Multi-Container Application Setup with Docker
Learn how to set up a complete multi-container application stack with Docker run commands. Covers networking, shared volumes, environment configuration, and orchestrating dependent services.
Detailed Explanation
Building a Complete Application Stack
Most real applications consist of multiple services: a web server, an API, a database, and a cache. While Docker Compose is the standard tool for multi-container orchestration, understanding how to wire containers together with docker run gives you deeper knowledge of how Docker networking and linking work.

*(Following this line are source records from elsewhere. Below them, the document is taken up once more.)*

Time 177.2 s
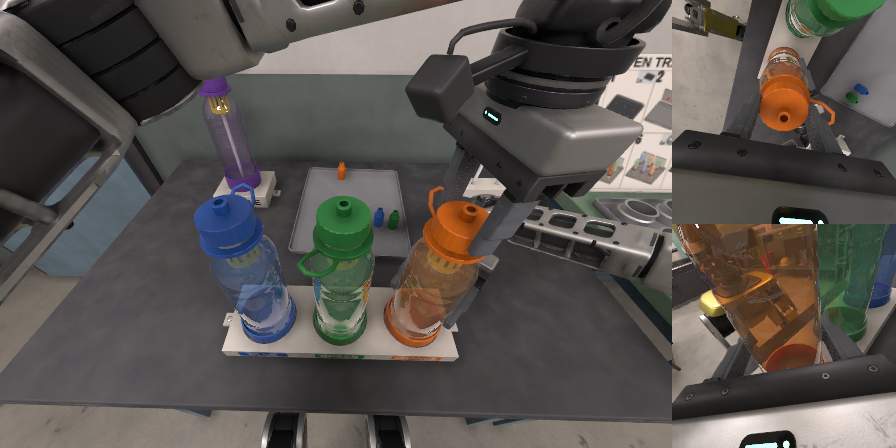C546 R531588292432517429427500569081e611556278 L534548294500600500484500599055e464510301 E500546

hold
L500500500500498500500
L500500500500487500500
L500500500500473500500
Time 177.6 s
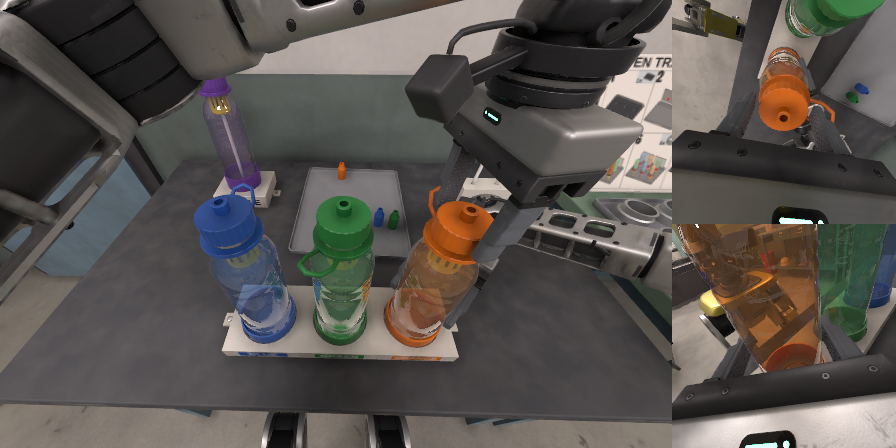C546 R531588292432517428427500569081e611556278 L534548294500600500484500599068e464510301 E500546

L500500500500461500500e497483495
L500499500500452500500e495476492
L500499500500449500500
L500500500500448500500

Example Stack: Web + API + Database + Cache
Let's build a four-container stack step by step:
Step 1: Create a shared network
docker network create myapp-net
Step 2: Start the database
docker run -d \
--name myapp-db \
--network myapp-net \
--restart unless-stopped \
-e POSTGRES_USER=app \
-e POSTGRES_PASSWORD=dbpass123 \
-e POSTGRES_DB=myapp \
-v myapp-pgdata:/var/lib/postgresql/data \
postgres:16
Step 3: Start the cache
docker run -d \
--name myapp-cache \
--network myapp-net \
--restart unless-stopped \
--memory 256m \
redis:7-alpine \
redis-server --maxmemory 128mb --maxmemory-policy allkeys-lru
Step 4: Start the API server
docker run -d \
--name myapp-api \
--network myapp-net \
--restart unless-stopped \
-e DATABASE_URL=postgres://app:dbpass123@myapp-db:5432/myapp \
-e REDIS_URL=redis://myapp-cache:6379 \
-e NODE_ENV=production \
my-api-image
Step 5: Start the web server (reverse proxy)
docker run -d \
--name myapp-web \
--network myapp-net \
--restart unless-stopped \
-p 80:80 \
-p 443:443 \
-v $(pwd)/nginx.conf:/etc/nginx/conf.d/default.conf:ro \
nginx:alpine
Service Start Order
Containers should start in dependency order:
- Database (no dependencies)
- Cache (no dependencies)
- API (depends on database and cache)
- Web (depends on API)
Unlike Docker Compose, docker run does not have built-in dependency management. Your application should implement connection retry logic to handle temporary unavailability during startup.
Health Checks
Add health checks to verify services are actually ready:
docker run -d \
--name myapp-db \
--network myapp-net \
--health-cmd="pg_isready -U app" \
--health-interval=10s \
--health-timeout=5s \
--health-retries=5 \
-e POSTGRES_USER=app \
-e POSTGRES_PASSWORD=dbpass123 \
postgres:16
Cleanup Script
A complete teardown script:
#!/bin/bash
docker stop myapp-web myapp-api myapp-cache myapp-db
docker rm myapp-web myapp-api myapp-cache myapp-db
docker network rm myapp-net
# Optionally remove volumes:
# docker volume rm myapp-pgdata
When to Migrate to Docker Compose
Use docker run scripts for:
- Learning and experimentation
- Simple two-container setups
- CI/CD pipelines with custom orchestration
Switch to Docker Compose when:
- You have 3+ containers that are regularly started together
- You need dependency ordering and health check integration
- Multiple team members need a reproducible setup
- Environment variables are complex and environment-specific
Monitoring the Stack
# View all running containers
docker ps
# View resource usage
docker stats
# View logs from all containers
docker logs myapp-web
docker logs myapp-api
docker logs myapp-db
docker logs myapp-cache
Use Case
Setting up a complete local development stack with a web server, API, database, and cache, where all services communicate over an internal Docker network and data persists across restarts.